Every decision feels like a life threatening choice. The mind choosing an option, changing it’s mind, then changing it back again.
Every day decisions, like where to go out, or what to eat. The doubts of an anxious mind put different scenarios in your head, making it a tormenting life.
Always questioning whether you’ve made the right choice. It’s a hard way to live. A lonely place of guilt and living on nerves.
That’s how anxiety and depression fights happiness. Putting doubt and fear in safe situations.
It’s the most disabling crush on ones sanity…
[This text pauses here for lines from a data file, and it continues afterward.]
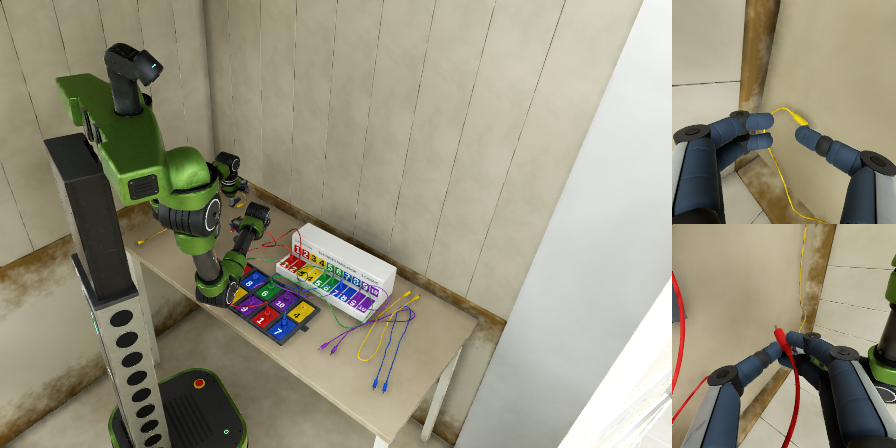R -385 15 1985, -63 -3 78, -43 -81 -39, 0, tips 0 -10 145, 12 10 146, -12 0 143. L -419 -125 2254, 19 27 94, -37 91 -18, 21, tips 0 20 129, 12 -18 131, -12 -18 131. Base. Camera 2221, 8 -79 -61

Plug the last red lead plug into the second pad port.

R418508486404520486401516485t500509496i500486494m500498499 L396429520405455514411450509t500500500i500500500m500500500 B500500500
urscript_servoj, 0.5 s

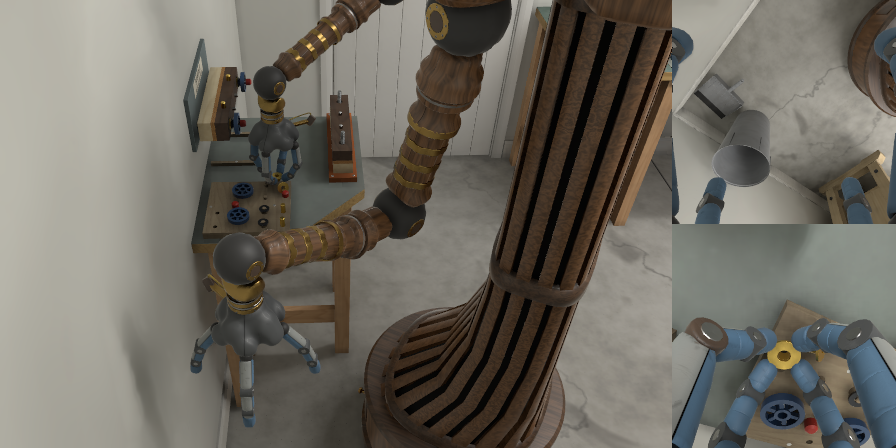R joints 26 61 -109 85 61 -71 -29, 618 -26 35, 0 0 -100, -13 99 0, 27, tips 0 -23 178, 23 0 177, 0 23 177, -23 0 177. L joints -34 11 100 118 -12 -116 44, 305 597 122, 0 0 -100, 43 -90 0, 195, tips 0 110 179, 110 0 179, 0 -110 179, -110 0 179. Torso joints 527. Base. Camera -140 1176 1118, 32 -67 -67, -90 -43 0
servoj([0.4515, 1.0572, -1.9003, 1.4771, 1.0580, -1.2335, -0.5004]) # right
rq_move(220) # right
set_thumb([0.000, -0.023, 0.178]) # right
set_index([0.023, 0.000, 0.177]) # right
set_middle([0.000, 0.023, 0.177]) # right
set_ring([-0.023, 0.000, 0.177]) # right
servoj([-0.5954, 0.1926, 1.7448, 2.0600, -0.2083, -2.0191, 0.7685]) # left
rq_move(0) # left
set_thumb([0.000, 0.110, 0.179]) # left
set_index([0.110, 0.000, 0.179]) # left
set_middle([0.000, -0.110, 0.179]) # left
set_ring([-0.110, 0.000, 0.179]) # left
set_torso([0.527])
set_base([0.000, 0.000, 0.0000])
Crave to be remembered, etched in history
In my words, I’ll always leave some mystery
Speaking though my head feels dismembered
Lost or found is how I’ll be remembered
The blind sees many depressed rhymes
Enlightened, will read between the lines
View behind the eyes to see deep
Hidden meaning’s that made me weep
Words just scratch against the surface
Casual thoughts produced as a circus
Poetry Masks a majority of emotional acts
In the truer words, I’m never holding back
Take own life while personality in song?
Leave this realm incase the mind functions wrong
Intrusive forces weighing the mind to sink
Desperately searching for some missing link
Invisible in body and the voice is weak
Waiting patiently for the peace I seek
Invade my story see what you find
Interpret the words I’ll one day leave behind.
I stand alone, only clouded by my own judgement,
The gift of life brings a lift to strife,
Takes a special kind of person
To turn their back on blood
A frozen shell that never breaks
Holding back the emotional flood
Would it spark a bit of love
If we all started to cry?
I feel that chapters been read
The words turning to a lie
You break a branch then climb
Damaging the family tree
Moving to a new orchard
Happy to be free
Never caring to look back
Even though you planted the seed
I guess I’ll never know
If your heart slowly bleeds.
When family doesn’t want to understand your mental health. When they’ve moved on, remarried and in their eyes starting with a clean slate.
I’ve found you can’t warm the coldest of hearts or change the most empty of minds.
The fog lifts only to the night
The mist clears from in front of my eyes
though I cannot see.
For I am trapped, trapped in a cocoon of fragility
vulnerable for all to see,
blind to rational choices.
The windpipe of breath closes in
causing abject terror to rise above a level beyond fear.
Strangulation of silence surrounding me
accelerating the heights of animated terror
blurring the once serene view.
The immediate future laid out in front of me,
safe but grim,
Immortal, though cold in mind and soul.
Brainwashed in waves of furious emotions,
rippling in, clear as truth,
a foul lifeless premonition
with empty thoughts never raising suspicion.
Living on the edge of nervous foundations
hypnotic to a ritualistic routine.
A follower of a secret-society cult
living in my mind
closing the shutters on life
creeping in secret backdoors to the soul
whispering fairy tales not of this world.
I choose not to listen to my demons
the minions that celebrate death and filth,
along the path towards damnation.
I shall confront the architect who paved the road to my own inferno,
the Emperor that feeds on sorrow.
Though he bares my face,
shares my image,
he is dark, and I am light
I am day, he is night.
The only way to kill this cursed reflection
would bring death upon myself.
That is what the martyr craves,
for me to release myself of life
give myself forever, and be immortalised to the dark.
I will not succumb to this outcome,
though I know as long as my heart beats
the war will never end.
But when it does,
it shall be fate’s will that takes my last breath,
as I rather live with this heavy burden
than lighten my heart prematurely.
My interpretation of the downward spiral towards a mental hell. An out of control feeling, which at one point a choice has to be made; to start climbing back up or let go of the ledge to damnation.